Simulating large electronic networks with vibrational environments remains a fundamental challenge, due to the long lifetimes of electronic-vibrational excitations on the picosecond scale. Quantum computers represent a promising platform to simulate the dynamics of open quantum systems, aided by intrinsic hardware-noise, with successful demonstrations of models with two electronic sites. A central theme is the behavior of open quantum systems, where interactions with the environment lead to complex dynamics, including non-Markovian behavior. Significant attention is given to charge and energy transfer, investigating how these processes occur within molecular systems, especially in light-harvesting complexes and organic photovoltaics, and the role of molecular vibrations in facilitating or hindering these processes. Many studies focus on simulating these complex quantum dynamics, both using classical computational methods and increasingly, with quantum computers.

This includes developing algorithms and techniques for efficient and accurate simulation, as well as addressing the challenges of errors that arise when simulating quantum systems on current, noisy quantum computers, with a growing area of research dedicated to mitigating these errors. Spectroscopic methods are also used to probe the underlying quantum dynamics, providing experimental validation and refinement of theoretical models. Key areas of research include understanding non-Markovian dynamics, combining classical and quantum computational methods, developing error mitigation techniques, and using spectroscopic probes to validate theoretical models. Researchers are also investigating materials design, aiming to create materials with optimized charge and energy transfer properties for applications in solar energy, organic electronics, and other fields, while prioritizing understanding the role of quantum coherence and decoherence in enhancing or suppressing charge and energy transfer.

Quantum Simulation Validates Electron Transfer Predictions

Researchers have achieved a significant breakthrough in simulating complex electronic networks using quantum computers, successfully modeling electron transfer (ET) with a single donor and up to nine acceptor sites. This simulation, performed on a superconducting processor, demonstrates a crucial step towards understanding and optimizing energy transfer processes at the molecular level, with the results revealing a probability of electron transfer that aligns closely with predictions from classical calculations, validating the quantum simulation approach and confirming the identification of electronic and vibronic transfer resonances. The team conducted rigorous experiments, repeating each simulation ten times on different days to account for fluctuations in hardware error rates, ensuring the reliability and consistency of the findings. A key discovery is that the most critical factor for scaling up these simulations is the availability of a large number of qubits connected by high-fidelity gates, coupled with coherence times exceeding a specific threshold dictated by the target open system, which is essential for accurately representing the dynamics of the simulated system. The maximum system size for which the hardware produces accurate results directly quantifies its capacity to generate and sustain entanglement, demonstrating a clear link between hardware performance and the ability to model complex quantum phenomena, and paving the way for designing novel materials with enhanced energy storage and transport properties, offering potential applications in batteries, photovoltaics, and other advanced technologies.

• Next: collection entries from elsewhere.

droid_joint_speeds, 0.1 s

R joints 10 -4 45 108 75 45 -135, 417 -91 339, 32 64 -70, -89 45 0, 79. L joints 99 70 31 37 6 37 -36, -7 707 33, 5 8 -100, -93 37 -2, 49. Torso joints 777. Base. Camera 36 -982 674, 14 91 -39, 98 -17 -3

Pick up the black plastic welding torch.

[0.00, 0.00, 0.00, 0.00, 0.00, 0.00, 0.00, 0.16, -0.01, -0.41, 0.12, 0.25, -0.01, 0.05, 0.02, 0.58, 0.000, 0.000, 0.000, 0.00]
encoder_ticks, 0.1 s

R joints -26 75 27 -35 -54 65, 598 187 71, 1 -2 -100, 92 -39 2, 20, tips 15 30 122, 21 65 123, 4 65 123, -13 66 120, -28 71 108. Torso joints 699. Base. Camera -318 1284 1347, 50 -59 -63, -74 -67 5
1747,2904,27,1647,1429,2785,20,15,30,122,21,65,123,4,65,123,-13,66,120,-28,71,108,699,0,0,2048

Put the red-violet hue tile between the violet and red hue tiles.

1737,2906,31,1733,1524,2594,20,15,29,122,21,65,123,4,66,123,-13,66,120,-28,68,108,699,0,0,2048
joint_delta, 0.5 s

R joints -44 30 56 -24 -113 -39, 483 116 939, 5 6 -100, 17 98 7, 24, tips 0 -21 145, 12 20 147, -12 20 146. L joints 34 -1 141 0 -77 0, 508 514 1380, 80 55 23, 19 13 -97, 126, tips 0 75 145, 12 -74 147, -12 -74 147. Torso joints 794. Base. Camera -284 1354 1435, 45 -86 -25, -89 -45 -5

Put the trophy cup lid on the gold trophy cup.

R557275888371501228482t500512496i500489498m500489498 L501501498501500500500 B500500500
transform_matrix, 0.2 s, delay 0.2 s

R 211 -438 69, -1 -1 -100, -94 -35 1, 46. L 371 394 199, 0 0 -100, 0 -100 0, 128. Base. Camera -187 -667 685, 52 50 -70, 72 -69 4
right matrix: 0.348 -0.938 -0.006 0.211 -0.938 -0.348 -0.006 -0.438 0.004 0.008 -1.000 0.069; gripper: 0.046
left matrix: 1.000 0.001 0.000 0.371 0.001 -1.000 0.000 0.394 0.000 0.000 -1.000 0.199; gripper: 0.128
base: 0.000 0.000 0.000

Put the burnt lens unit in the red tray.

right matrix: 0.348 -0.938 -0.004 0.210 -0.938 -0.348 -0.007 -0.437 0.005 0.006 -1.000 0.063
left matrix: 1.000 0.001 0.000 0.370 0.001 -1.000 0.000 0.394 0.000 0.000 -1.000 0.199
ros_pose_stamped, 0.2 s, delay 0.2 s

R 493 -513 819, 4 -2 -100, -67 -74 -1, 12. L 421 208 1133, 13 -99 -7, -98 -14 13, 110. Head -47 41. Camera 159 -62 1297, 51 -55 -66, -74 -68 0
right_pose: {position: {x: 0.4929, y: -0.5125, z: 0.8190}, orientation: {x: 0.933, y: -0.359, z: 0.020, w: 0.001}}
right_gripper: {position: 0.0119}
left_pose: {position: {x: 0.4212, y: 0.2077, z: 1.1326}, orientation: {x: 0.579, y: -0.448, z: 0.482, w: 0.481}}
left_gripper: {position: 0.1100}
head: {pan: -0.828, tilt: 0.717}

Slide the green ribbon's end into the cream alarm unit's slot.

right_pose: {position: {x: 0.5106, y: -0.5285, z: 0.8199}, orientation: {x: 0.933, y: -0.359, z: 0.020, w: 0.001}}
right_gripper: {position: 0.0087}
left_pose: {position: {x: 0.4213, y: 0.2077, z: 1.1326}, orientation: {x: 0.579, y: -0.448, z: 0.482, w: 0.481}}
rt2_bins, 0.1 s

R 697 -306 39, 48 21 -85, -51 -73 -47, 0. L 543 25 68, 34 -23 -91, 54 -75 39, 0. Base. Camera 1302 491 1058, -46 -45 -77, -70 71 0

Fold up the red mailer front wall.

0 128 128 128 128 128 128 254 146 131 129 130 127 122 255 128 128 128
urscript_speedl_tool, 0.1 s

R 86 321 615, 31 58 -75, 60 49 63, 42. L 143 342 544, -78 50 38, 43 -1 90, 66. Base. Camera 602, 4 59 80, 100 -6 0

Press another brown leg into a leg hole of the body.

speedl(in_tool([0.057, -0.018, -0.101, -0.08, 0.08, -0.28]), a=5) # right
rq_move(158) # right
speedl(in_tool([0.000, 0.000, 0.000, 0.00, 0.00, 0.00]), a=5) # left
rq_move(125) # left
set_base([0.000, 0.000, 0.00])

Simulating Vibronic Electron Transfer on Quantum Hardware

This research successfully demonstrates a method for simulating the dynamics of an open quantum system, specifically vibronically assisted electron transfer, on a superconducting quantum computer. By leveraging the inherent damping within the hardware and applying a model-specific error mitigation scheme, the team reproduced vibronic electron transfer in systems ranging from three to ten sites, with the results aligning with classical calculations and accurately resolving the expected transfer probabilities as a function of driving force. This work highlights the potential of quantum computers to model complex quantum phenomena, particularly those involving entanglement, and offers a new approach to hardware design that utilizes native bosonic elements with controllable damping rates. The primary limitation identified is the need for a larger number of qubits connected by high-fidelity gates, alongside improved qubit coherence times, to simulate larger and more complex systems. Future improvements in quantum hardware are expected to enable the simulation of even larger system sizes, potentially addressing industrially relevant challenges such as the design of new energy materials where long-lived correlations are crucial, and providing a benchmark for quantifying the capacity of quantum computers to sustain and scale entanglement.